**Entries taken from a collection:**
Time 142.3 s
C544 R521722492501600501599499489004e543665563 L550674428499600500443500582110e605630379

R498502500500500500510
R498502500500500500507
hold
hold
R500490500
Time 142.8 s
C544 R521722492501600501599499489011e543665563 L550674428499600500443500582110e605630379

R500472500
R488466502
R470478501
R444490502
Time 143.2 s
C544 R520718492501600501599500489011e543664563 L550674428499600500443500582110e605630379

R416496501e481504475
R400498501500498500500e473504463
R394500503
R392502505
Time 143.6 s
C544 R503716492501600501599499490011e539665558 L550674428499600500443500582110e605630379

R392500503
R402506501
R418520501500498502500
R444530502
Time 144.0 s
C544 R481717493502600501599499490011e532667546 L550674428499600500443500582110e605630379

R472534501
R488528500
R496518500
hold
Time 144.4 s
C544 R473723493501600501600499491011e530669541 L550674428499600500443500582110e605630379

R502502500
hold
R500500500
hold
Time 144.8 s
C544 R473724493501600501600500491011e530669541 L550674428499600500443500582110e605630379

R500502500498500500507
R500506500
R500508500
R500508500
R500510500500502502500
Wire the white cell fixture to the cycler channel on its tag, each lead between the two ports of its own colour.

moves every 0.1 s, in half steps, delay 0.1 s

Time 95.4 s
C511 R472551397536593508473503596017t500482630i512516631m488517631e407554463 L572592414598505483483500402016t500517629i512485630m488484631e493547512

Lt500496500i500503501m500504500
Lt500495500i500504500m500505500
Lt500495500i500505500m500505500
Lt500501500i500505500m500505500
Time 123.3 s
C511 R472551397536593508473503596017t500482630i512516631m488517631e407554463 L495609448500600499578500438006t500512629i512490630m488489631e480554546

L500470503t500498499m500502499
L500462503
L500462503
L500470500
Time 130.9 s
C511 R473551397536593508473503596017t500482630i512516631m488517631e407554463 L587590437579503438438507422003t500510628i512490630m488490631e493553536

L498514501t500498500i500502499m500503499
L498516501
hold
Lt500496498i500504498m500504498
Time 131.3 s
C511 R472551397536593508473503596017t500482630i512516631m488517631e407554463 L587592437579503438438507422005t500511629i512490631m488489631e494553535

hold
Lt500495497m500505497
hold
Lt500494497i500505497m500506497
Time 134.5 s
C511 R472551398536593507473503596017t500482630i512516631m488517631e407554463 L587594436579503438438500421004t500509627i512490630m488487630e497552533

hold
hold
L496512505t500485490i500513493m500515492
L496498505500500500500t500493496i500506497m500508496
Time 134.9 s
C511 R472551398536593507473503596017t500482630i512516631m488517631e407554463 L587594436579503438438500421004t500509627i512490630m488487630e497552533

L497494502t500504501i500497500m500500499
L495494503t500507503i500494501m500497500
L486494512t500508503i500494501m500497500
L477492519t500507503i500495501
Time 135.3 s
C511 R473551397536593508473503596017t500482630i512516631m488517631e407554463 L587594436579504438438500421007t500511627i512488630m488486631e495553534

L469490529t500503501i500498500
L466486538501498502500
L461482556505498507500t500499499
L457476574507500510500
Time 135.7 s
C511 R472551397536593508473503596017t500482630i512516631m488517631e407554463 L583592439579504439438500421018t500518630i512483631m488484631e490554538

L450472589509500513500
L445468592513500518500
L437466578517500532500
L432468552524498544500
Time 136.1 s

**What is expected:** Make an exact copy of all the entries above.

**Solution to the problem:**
Time 142.3 s
C544 R521722492501600501599499489004e543665563 L550674428499600500443500582110e605630379

R498502500500500500510
R498502500500500500507
hold
hold
R500490500
Time 142.8 s
C544 R521722492501600501599499489011e543665563 L550674428499600500443500582110e605630379

R500472500
R488466502
R470478501
R444490502
Time 143.2 s
C544 R520718492501600501599500489011e543664563 L550674428499600500443500582110e605630379

R416496501e481504475
R400498501500498500500e473504463
R394500503
R392502505
Time 143.6 s
C544 R503716492501600501599499490011e539665558 L550674428499600500443500582110e605630379

R392500503
R402506501
R418520501500498502500
R444530502
Time 144.0 s
C544 R481717493502600501599499490011e532667546 L550674428499600500443500582110e605630379

R472534501
R488528500
R496518500
hold
Time 144.4 s
C544 R473723493501600501600499491011e530669541 L550674428499600500443500582110e605630379

R502502500
hold
R500500500
hold
Time 144.8 s
C544 R473724493501600501600500491011e530669541 L550674428499600500443500582110e605630379

R500502500498500500507
R500506500
R500508500
R500508500
R500510500500502502500
Wire the white cell fixture to the cycler channel on its tag, each lead between the two ports of its own colour.

moves every 0.1 s, in half steps, delay 0.1 s

Time 95.4 s
C511 R472551397536593508473503596017t500482630i512516631m488517631e407554463 L572592414598505483483500402016t500517629i512485630m488484631e493547512

Lt500496500i500503501m500504500
Lt500495500i500504500m500505500
Lt500495500i500505500m500505500
Lt500501500i500505500m500505500
Time 123.3 s
C511 R472551397536593508473503596017t500482630i512516631m488517631e407554463 L495609448500600499578500438006t500512629i512490630m488489631e480554546

L500470503t500498499m500502499
L500462503
L500462503
L500470500
Time 130.9 s
C511 R473551397536593508473503596017t500482630i512516631m488517631e407554463 L587590437579503438438507422003t500510628i512490630m488490631e493553536

L498514501t500498500i500502499m500503499
L498516501
hold
Lt500496498i500504498m500504498
Time 131.3 s
C511 R472551397536593508473503596017t500482630i512516631m488517631e407554463 L587592437579503438438507422005t500511629i512490631m488489631e494553535

hold
Lt500495497m500505497
hold
Lt500494497i500505497m500506497
Time 134.5 s
C511 R472551398536593507473503596017t500482630i512516631m488517631e407554463 L587594436579503438438500421004t500509627i512490630m488487630e497552533

hold
hold
L496512505t500485490i500513493m500515492
L496498505500500500500t500493496i500506497m500508496
Time 134.9 s
C511 R472551398536593507473503596017t500482630i512516631m488517631e407554463 L587594436579503438438500421004t500509627i512490630m488487630e497552533

L497494502t500504501i500497500m500500499
L495494503t500507503i500494501m500497500
L486494512t500508503i500494501m500497500
L477492519t500507503i500495501
Time 135.3 s
C511 R473551397536593508473503596017t500482630i512516631m488517631e407554463 L587594436579504438438500421007t500511627i512488630m488486631e495553534

L469490529t500503501i500498500
L466486538501498502500
L461482556505498507500t500499499
L457476574507500510500
Time 135.7 s
C511 R472551397536593508473503596017t500482630i512516631m488517631e407554463 L583592439579504439438500421018t500518630i512483631m488484631e490554538

L450472589509500513500
L445468592513500518500
L437466578517500532500
L432468552524498544500
Time 136.1 s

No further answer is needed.